"I understand your meaning, Anna, but rely upon me--I have a good reason for what I have done. Let us not anticipate evil. Go down to your kitchen, and prepare for me my favorite dinner, French beans stewed sweet and sour. You have not your equal in that dish; you really make me enjoy my life."
Before many months had passed I shared Anna's fears respecting Gideon Wolf. Little by little it was made clear to me that he had a thoroughly bad nature, that he was sly, greedy, envious, small-minded, mean-spirited. Occasionally I sent his mother a small sum of money which I said was due for services he had rendered; and you may be sure, in addition to this, that I paid him fair wages. But had I known how he would turn out, I would as soon have taken the son of the Arch Fiend himself for my apprentice as the son of Louisa Wolf. Too late did I discover that I had made a bad bargain.
[CHAPTER V.]
RELATES HOW GIDEON WOLF WAS SEEN BY OLD ANNA
PLAYING CARDS WITH THE DEVIL.
He grew into a tall, thin, sallow-faced young man, about as ill-favored as one of Pharaoh's lean kine; with large splay feet; with sandy hair; with a nose which looked as if it had been broken in the middle by a violent blow; with eyes as dull as the eyes of a fish; with a voice in which was never heard a note of natural gayety. Such men are a mistake in the world, and how any young woman can be drawn to them is a mystery which I defy students of human nature to satisfactorily explain. A mother's love for her ugly bantling is easily understood, but a fine young woman's, with bright eyes in her head, for such a scarecrow as Gideon Wolf is beyond ordinary comprehension. Yet they draw prizes these crooked-grained ones, while better men are left to sigh in vain.

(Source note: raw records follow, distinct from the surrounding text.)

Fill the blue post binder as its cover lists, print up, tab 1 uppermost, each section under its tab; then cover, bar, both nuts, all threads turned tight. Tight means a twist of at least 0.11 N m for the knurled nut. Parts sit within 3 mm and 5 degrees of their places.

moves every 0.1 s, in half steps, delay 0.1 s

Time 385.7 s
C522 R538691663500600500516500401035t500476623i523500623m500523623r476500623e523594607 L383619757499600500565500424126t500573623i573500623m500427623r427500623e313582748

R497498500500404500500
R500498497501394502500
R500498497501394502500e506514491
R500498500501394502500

You have already heard how Gideon passed through his apprenticeship, and how I continued to employ him as a workman when his time was out. He was twenty-two years of age when, on a certain evening, old Anna, who had been out marketing, burst in upon me with a plump goose in her hand, and cried in a great heat,
"Fine doings, Master Fink, fine doings! It is high time the world came to an end."
"What, in Heaven's name, has put you in such a fever?" I inquired, looking up from the newspaper in which I was reading an account of a wonderful ox, which had a man's head growing out of one shoulder and a turtle out of the other. "Ah," I cried, in sudden fear, "that goose! You have been cheated. It is not a fresh goose; it ought to have been eaten days ago, and the dealer will not change it. Give it to me--I will go to him myself--"
"No need to trouble, Master Fink," said Anna, in a slightly acid tone; "the goose is a good goose, and I bought it cheap. I should like to see the dealer who could take me in. Look at it."
I did more than look at it. I poked its ribs; I felt its fat breast; my eyes glistened.